Do an experiment with current! Turn the knob to charge the battery. Assemble an electrical circuit by turning the wires, speaker, resistor, signal generator and LED.
Article by N+1
3 min to read · May 24 2023
First you need to turn the handle until the battery is charged (for about 10-20 seconds). After that you can assemble the electric circuit.
Rotate the round chips. Refer to the drawings on the chips. There are hints on how to place them correctly.
If everything is done correctly, current will flow through the chips and the LED will light up or the speaker will sound.
Mechanical energy turns into electric current when you twist the handle of the generator.
The wires are the lines in the schematic. Check that they are shorted into a single path
The battery stores the charge and transfers the electricity to the circuit.
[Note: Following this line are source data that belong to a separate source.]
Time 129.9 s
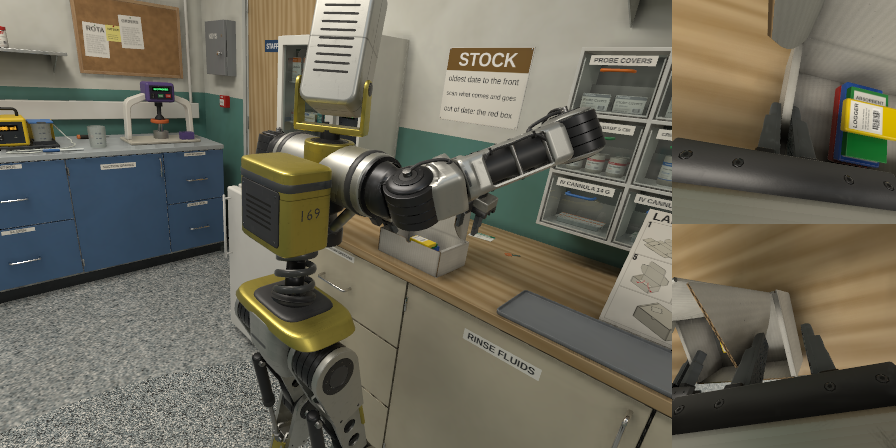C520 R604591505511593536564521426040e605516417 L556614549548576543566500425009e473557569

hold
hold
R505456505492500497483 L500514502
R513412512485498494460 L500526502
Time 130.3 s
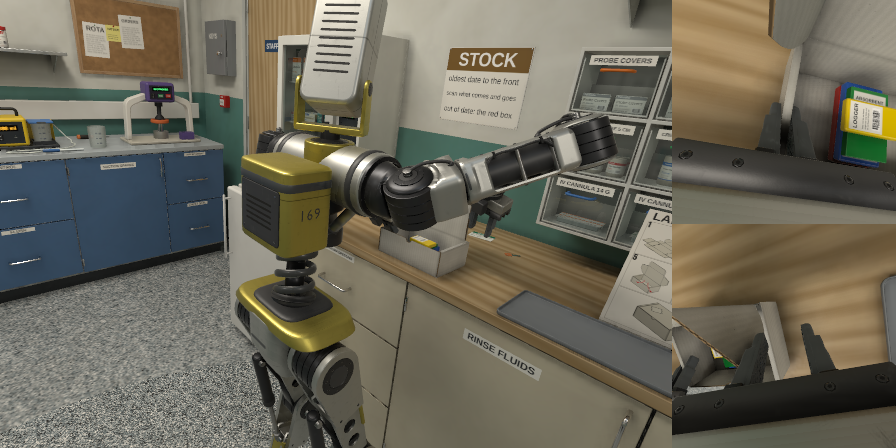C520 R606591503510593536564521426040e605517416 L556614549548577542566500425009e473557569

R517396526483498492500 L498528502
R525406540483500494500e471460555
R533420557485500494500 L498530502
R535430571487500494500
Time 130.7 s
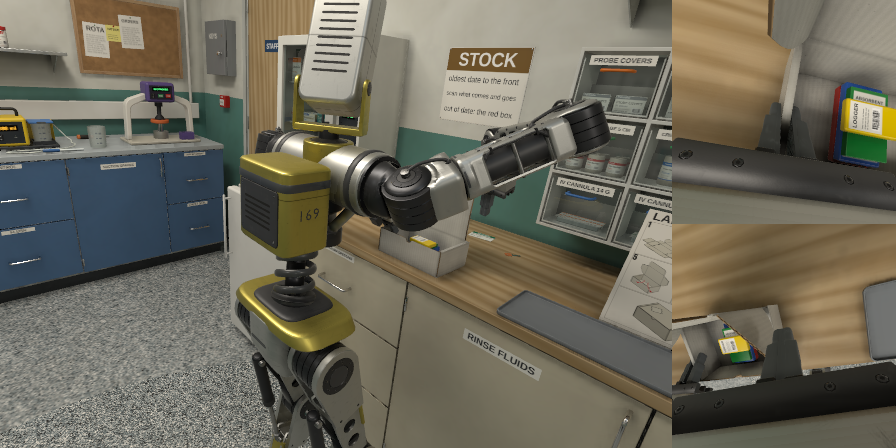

A resistor is a resistance in an electrical circuit. One resistor is already in the circuit - it is installed next to the LED and protects it from burning out. You can include a second resistor, then the resistance will be higher and the LED will burn dimmer.
An LED is a light source. Correct polarity is important for it, so check the plus and minus positions.
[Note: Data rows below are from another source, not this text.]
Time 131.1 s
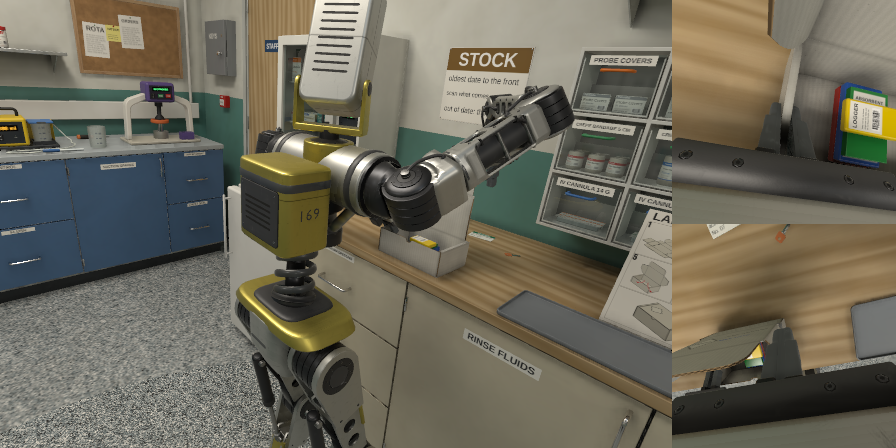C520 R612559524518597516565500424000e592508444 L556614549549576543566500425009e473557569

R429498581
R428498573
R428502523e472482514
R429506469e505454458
Inside this chip are several microchips. When power is applied, these chips produce an electrical signal output for the speaker.
The speaker is the sound source, polarity is not important to it in this circuit.
How an electrical circuit works
Everything around us is made up of tiny particles - atoms. But atoms themselves are made up of even smaller "parts" - neutrons, protons and electrons. Protons and electrons are oppositely charged and attracted to each other. Protons are in the center of the atom, and electrons rotate around it.
Atoms can give and take electrons from each other. If some atoms have too many electrons and others have not enough, electrons will run to where they are missing. This flow of electrons is called an electric current.
An electric generator can separate electrons and protons. It can be powered by energy from sunlight or burning fuel, from the flow of water or wind, and even from your personal energy when you apply force. For example, in our case, when you twist a handle.
The "plus" sign marks the place where there are more protons, and the "minus" sign marks the place where there are more electrons. If there is a suitable road between the minus and the plus, an electric circuit is created, along which electric current flows. By turning the wire chips, you change the direction of the road on which the electric current can run. The wires don't care which way the electrons run. Turn the wires as you wish to build an electrical circuit.
There are parts in our circuit for which the direction of current is crucial. These are LEDs. LED has two poles - its own "plus" and "minus". In order for the LED to work, its polarity must coincide with the plus and minus of the current of electricity in the circuit, so the current can pass through the LED only in one direction. Try spinning the LED chip — and you will see that its bulb lights up only when the pluses and minuses are in their places.
Electricity can be converted not only into light, but also into sound — with the help of a speaker. Try putting together an electrical circuit so that the speaker receives an electrical signal from a generator and makes a sound.
Another part of our circuit is a resistor. The resistor prevents electrons from running through the circuit, this is called resistance. Imagine that the resistor makes the wire that the electrons run through very viscous and sticky. Therefore, it is harder for the electrons to run and the current becomes smaller.
Try to assemble the circuit so that the LED is after the resistor, and then turn the resistor chip. You will see that in one position the resistor creates resistance, the current is reduced and the LED does not burn as brightly. In the other position, the resistor does not prevent electrons from running, and the LED burns much brighter.